Even if you are right about that chemistry can *completely* explain
the observable behaviour of any biological system.

>> In the standard scientific view,
> which is wrong.
>> spontaneously excitable cells are
>> just a special subtype of excitable cells and still follow absolutely
>> rigidly the physical laws describing electrochemical reactions. Google
>> "excitable cells" and you can read about it. If I understand your
>> view, you think that "spontaneous" means there is neuronal activity
>> not explained by these rigid physical laws.
> Nothing is explained by any physical laws which cannot conceive of top-down
> voluntary control of muscle tissue, cells, and molecules. Excitable doesn't
> exhaustively determine what it is excited by. In some cases they are excited
> by surrounding conditions, in some cases they generate excitement internally
> - and that is who we are, the agency associated with the spontaneous
> internal excitement of those cells (as well as the unseen excitement or
> whatever it is going on in glial cells, etc)

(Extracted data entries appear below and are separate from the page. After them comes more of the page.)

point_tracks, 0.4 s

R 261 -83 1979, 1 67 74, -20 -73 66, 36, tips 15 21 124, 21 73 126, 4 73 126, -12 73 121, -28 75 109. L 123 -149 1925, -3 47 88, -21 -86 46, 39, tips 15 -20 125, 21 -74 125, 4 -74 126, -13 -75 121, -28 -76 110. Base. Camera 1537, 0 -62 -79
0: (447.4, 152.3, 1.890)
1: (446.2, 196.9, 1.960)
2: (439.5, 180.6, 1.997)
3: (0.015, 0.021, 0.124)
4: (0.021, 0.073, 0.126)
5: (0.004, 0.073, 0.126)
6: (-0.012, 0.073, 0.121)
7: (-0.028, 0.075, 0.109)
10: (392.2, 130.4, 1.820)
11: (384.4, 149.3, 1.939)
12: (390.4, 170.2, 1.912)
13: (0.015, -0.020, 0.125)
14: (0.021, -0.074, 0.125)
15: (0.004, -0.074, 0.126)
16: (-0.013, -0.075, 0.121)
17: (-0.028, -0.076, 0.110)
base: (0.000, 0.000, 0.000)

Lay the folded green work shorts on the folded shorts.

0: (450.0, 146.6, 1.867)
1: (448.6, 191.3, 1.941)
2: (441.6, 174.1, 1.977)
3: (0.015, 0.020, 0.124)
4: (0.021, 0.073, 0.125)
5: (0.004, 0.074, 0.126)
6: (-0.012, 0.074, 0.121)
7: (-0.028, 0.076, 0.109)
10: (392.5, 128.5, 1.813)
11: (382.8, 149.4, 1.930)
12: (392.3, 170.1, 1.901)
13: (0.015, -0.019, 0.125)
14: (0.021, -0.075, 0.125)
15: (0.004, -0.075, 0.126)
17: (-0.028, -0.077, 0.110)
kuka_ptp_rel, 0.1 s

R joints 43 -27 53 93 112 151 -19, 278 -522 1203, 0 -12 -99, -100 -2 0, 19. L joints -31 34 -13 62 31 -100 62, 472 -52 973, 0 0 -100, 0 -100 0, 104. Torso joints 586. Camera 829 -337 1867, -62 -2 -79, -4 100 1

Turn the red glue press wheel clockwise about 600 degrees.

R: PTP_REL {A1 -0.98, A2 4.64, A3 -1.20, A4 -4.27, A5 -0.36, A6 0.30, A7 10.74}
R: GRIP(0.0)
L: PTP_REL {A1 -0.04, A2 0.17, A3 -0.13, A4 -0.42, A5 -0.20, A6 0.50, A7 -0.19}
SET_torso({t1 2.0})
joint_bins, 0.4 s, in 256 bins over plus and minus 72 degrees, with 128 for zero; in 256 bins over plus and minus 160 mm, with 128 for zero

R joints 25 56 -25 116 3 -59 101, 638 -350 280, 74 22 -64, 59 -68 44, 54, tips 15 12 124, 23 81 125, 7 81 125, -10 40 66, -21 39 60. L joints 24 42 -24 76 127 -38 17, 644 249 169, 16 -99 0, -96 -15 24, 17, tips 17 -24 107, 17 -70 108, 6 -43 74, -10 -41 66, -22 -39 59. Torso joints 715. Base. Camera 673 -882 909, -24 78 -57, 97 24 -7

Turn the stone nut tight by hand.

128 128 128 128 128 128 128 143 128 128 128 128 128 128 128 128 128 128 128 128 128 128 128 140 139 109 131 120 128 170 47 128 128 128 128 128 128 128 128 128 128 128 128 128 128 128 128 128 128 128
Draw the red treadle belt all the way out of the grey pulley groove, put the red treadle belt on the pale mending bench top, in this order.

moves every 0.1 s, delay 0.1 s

Yes, some cells are self-excitatory. Cardiac pacemaker cells are the
best example. But this self-excitatory quality is well understood in
physical terms. It certainly does not mean that the cell miraculously
decides to depolarise its membrane.

>> That must be evident in
>> some experiment or observation; for otherwise the brain would follow
>> the rigid physical laws in a machine-like way, which you do not
>> believe is the case.
> You are conceiving of the brain in a way which is so pathologically
> prejudiced that there is no possibility of your seeing beyond it. You have
> decided a priori that all there is is what physics has defined, and
> therefore no matter how absurd it is, everything that exists must 'really'
> be part of that. Your view makes it impossible for any organism to do
> anything other than passively wait until something external causes a chain
> reaction that makes their legs move around and their hands shove food into
> their mouth. The universe that you imagine cannot possibly include you or
> your ability to imagine anything - but rather than seeing that as a
> catastrophic problem with your model, you simply let go of common sense,
> personal experience, etc, and think 'If I think that I am doing anything,
> then I must be mistaken." To me, this is the height of anthropocentricism,
> only in reverse. You see everything in the universe as having power and
> presence except us. We are confined to some metaphysical never-never land of
> 'illusion' or 'emergent properties' while the lowliest ganglion strides the
> universe as part of a micro-empire - dictating our every move according to
> rigidly deterministic laws. It's a fantasy that would make Dr. Seuss roll
> his eyes.

I have clearly said that the only thing I believe is impossible in
what you claim is that something could be
neither-determined-nor-random. Leaving that aside, I think it is
possible that you are right about top-down causality or consciousness
causing physical changes in the brain. Moreover, I think that you
could show you are right by experiment, which is a requirement for a
scientific hypothesis. I've even proposed in outline the sort of
experiment that would confirm the hypothesis, which you have rejected.
I think I've been fair. Perhaps you could propose another experiment
that you would accept as confirming or falsifying your theory?